At the hospital I gave Della’s name to the grey-haired woman sitting at the reception desk. She checked her screen and told me Della was no longer in Intensive Care. She directed me to a fifth-floor ward accessible by negotiating a maze of corridors, several banks of lifts and at least two faces of the Eiger.
First, I bought an armful of the most exotic flowers available at the flashy florist’s. The ground floor of St Thomas’s is very weird. If it wasn’t for the preponderance of tired-looking people in white coats and sick-looking people in jim-jams, you could be in any faceless shopping mall in any faceless suburb. Newsagents, cafés, gift shops, banks… Strange to think of the number of births, deaths and in-between pains filling the rest of the building.
I spent the next forty minutes lost in the labyrinth. By the time I arrived at Della’s ward, I was in competition with the flowers to see which of us could wilt the fastest.

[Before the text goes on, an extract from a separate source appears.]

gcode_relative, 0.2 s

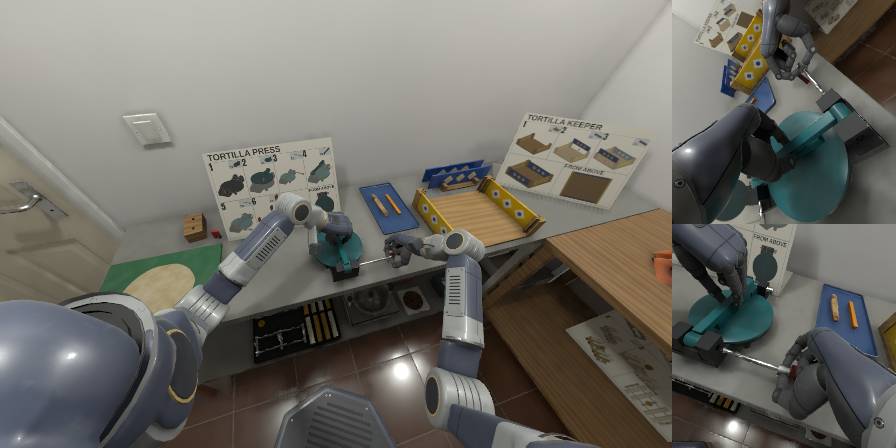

A young nurse with dark smudges under her eyes directed me down yet another corridor to Della’s room.
‘I don’t know if they’ll let you see her, though,’ she warned.
A bored-looking cop sat on an upright wooden chair outside Della’s room, pensively picking his nose.
‘Can I go in?’ I asked.
He looked me up and down. ‘And you are…?’
‘I’m a friend of Della’s.’
He checked his watch and jotted down the time in a spiral-bound notebook.
‘Name?’ he demanded.
I froze. I hate hospitals. And I hate cops even more. This was a hideous combination. I swallowed hard.
‘Jennifer Stern,’ I replied. He noted it in the pad.